Ao longo dos últimos 30 anos terei visitado a cidade de Granada mais de uma dezena de vezes, quase sempre em escapadelas fugazes durante as minhas viagens à neve, para fazer ski em Sierra Nevada. Mas, ao fim de todo esse tempo, concluo agora, ao tentar escrever sobre a cidade, que nunca me foquei particularmente nestas visitas e, por isso, tenho de fazer um esforço de memória com a ajuda de algumas fotos tiradas repetidamente, para conseguir reconstituir uma visita ilustrativa a esta cidade.
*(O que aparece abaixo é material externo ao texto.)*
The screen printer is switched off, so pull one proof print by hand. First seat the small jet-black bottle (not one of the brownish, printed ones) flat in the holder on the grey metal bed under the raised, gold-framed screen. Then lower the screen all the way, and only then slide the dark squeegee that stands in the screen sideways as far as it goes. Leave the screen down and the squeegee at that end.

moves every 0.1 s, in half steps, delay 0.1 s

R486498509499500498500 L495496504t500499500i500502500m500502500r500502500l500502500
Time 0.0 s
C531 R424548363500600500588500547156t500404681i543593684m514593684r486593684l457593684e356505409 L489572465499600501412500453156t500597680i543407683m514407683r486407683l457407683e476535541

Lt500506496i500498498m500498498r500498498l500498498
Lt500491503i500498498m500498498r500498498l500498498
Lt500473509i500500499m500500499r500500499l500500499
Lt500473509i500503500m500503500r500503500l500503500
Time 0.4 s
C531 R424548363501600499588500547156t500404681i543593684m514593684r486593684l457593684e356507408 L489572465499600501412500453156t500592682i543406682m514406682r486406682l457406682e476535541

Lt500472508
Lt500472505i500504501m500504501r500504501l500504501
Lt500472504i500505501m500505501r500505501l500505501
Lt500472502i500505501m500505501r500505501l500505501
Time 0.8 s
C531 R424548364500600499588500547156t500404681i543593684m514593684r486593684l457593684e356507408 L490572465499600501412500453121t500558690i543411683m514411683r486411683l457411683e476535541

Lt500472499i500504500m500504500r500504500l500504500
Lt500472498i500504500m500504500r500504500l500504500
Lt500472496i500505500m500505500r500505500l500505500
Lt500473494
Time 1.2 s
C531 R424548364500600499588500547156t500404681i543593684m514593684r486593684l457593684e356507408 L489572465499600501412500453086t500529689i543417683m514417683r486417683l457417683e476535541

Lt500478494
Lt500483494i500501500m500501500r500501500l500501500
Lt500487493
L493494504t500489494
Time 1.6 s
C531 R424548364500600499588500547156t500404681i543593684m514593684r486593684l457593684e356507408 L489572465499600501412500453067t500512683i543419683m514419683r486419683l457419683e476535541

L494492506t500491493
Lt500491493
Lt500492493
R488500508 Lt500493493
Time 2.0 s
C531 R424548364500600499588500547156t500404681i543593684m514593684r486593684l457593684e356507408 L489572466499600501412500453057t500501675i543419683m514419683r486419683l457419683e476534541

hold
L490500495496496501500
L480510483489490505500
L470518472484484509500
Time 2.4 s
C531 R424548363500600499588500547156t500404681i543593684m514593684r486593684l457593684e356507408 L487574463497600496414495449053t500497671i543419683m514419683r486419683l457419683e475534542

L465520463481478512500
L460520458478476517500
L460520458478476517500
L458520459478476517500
Só agora, mais recentemente, já no Inverno de 2022, consegui revisitar a cidade de forma mais atenta, tentando captar todo o seu interesse.
Mas, mesmo antes, apesar das visitas que ali fiz terem sido apenas em breves períodos durante as minhas idas à neve, Granada foi-me cativando aos poucos e foi-se tornando numa das minhas terras favoritas, deixando de cada vez a expetativa de uma nova visita, que fui repetindo, ano após ano. Ao fim de tanto tempo Granada é já um local que guardo com a nostalgia das memórias de tantos momentos da minha vida que ali foram passados… uma cidade encantada, como naquela cantiga, um clássico da música espanhola, sobretudo na versão de Plácido Domingo, que começa com um possante "Granada - Tierra soñada por mí".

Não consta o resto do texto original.